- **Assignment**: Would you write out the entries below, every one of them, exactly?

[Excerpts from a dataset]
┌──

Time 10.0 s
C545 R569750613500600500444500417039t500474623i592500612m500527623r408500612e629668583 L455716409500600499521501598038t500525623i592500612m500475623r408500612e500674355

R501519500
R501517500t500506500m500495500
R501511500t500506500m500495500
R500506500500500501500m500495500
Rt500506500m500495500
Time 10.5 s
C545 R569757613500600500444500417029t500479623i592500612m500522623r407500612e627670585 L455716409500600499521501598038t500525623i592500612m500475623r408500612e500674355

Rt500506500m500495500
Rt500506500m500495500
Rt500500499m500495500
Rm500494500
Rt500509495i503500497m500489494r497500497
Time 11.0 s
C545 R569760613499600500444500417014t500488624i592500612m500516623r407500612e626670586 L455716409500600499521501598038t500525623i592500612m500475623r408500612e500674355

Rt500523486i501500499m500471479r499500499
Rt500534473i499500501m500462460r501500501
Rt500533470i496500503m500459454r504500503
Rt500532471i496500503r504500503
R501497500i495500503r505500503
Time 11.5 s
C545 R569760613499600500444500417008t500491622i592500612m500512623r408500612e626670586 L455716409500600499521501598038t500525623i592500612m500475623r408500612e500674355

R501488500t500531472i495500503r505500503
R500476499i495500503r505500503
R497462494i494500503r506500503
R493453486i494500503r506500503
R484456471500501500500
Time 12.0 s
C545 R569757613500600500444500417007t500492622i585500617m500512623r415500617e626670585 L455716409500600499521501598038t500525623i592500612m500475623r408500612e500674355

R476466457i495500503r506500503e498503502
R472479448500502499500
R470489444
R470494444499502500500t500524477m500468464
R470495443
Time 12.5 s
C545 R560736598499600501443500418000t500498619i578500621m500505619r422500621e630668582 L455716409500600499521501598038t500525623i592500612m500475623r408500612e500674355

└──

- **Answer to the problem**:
Time 10.0 s
C545 R569750613500600500444500417039t500474623i592500612m500527623r408500612e629668583 L455716409500600499521501598038t500525623i592500612m500475623r408500612e500674355

R501519500
R501517500t500506500m500495500
R501511500t500506500m500495500
R500506500500500501500m500495500
Rt500506500m500495500
Time 10.5 s
C545 R569757613500600500444500417029t500479623i592500612m500522623r407500612e627670585 L455716409500600499521501598038t500525623i592500612m500475623r408500612e500674355

Rt500506500m500495500
Rt500506500m500495500
Rt500500499m500495500
Rm500494500
Rt500509495i503500497m500489494r497500497
Time 11.0 s
C545 R569760613499600500444500417014t500488624i592500612m500516623r407500612e626670586 L455716409500600499521501598038t500525623i592500612m500475623r408500612e500674355

Rt500523486i501500499m500471479r499500499
Rt500534473i499500501m500462460r501500501
Rt500533470i496500503m500459454r504500503
Rt500532471i496500503r504500503
R501497500i495500503r505500503
Time 11.5 s
C545 R569760613499600500444500417008t500491622i592500612m500512623r408500612e626670586 L455716409500600499521501598038t500525623i592500612m500475623r408500612e500674355

R501488500t500531472i495500503r505500503
R500476499i495500503r505500503
R497462494i494500503r506500503
R493453486i494500503r506500503
R484456471500501500500
Time 12.0 s
C545 R569757613500600500444500417007t500492622i585500617m500512623r415500617e626670585 L455716409500600499521501598038t500525623i592500612m500475623r408500612e500674355

R476466457i495500503r506500503e498503502
R472479448500502499500
R470489444
R470494444499502500500t500524477m500468464
R470495443
Time 12.5 s
C545 R560736598499600501443500418000t500498619i578500621m500505619r422500621e630668582 L455716409500600499521501598038t500525623i592500612m500475623r408500612e500674355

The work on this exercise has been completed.